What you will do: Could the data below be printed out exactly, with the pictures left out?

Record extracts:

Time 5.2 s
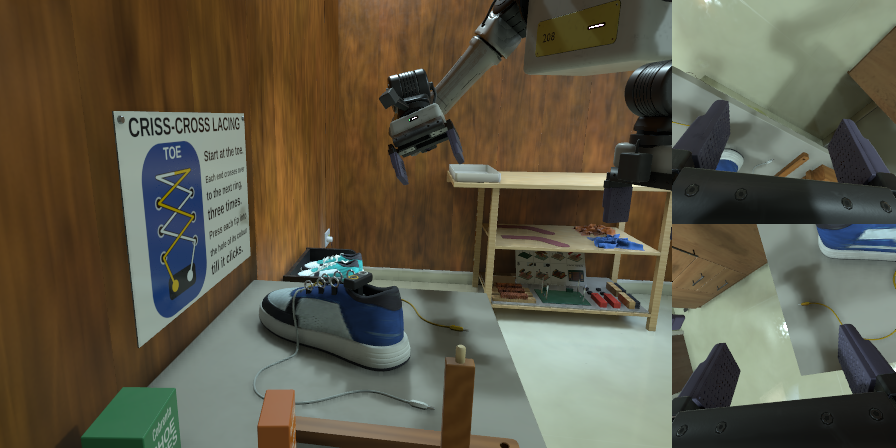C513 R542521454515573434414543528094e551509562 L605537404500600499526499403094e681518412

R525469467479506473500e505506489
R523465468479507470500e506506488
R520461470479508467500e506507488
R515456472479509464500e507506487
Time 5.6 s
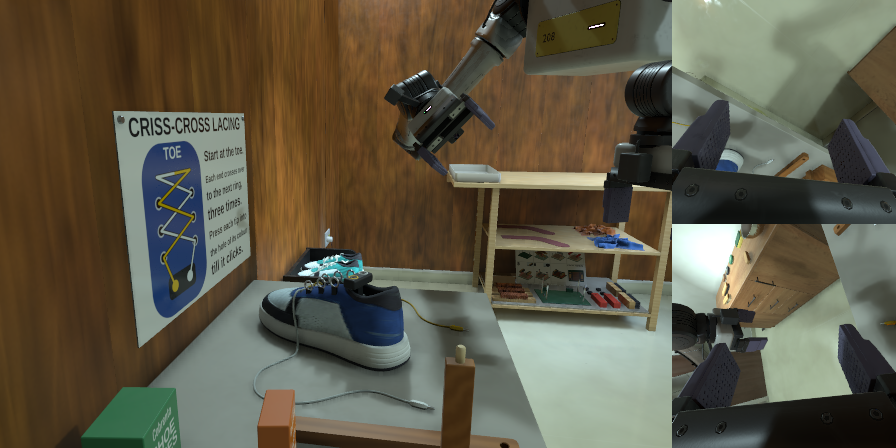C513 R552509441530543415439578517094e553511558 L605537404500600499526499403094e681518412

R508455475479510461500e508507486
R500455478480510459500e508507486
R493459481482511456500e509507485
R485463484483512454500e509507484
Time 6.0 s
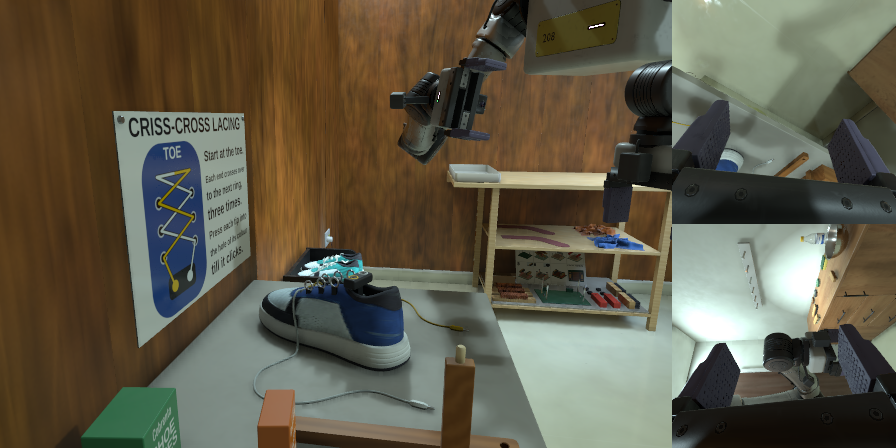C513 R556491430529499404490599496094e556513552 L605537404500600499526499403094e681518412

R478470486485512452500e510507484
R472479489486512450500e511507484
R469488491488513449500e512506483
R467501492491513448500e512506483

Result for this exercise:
Time 5.2 s
C513 R542521454515573434414543528094e551509562 L605537404500600499526499403094e681518412

R525469467479506473500e505506489
R523465468479507470500e506506488
R520461470479508467500e506507488
R515456472479509464500e507506487
Time 5.6 s
C513 R552509441530543415439578517094e553511558 L605537404500600499526499403094e681518412

R508455475479510461500e508507486
R500455478480510459500e508507486
R493459481482511456500e509507485
R485463484483512454500e509507484
Time 6.0 s
C513 R556491430529499404490599496094e556513552 L605537404500600499526499403094e681518412

R478470486485512452500e510507484
R472479489486512450500e511507484
R469488491488513449500e512506483
R467501492491513448500e512506483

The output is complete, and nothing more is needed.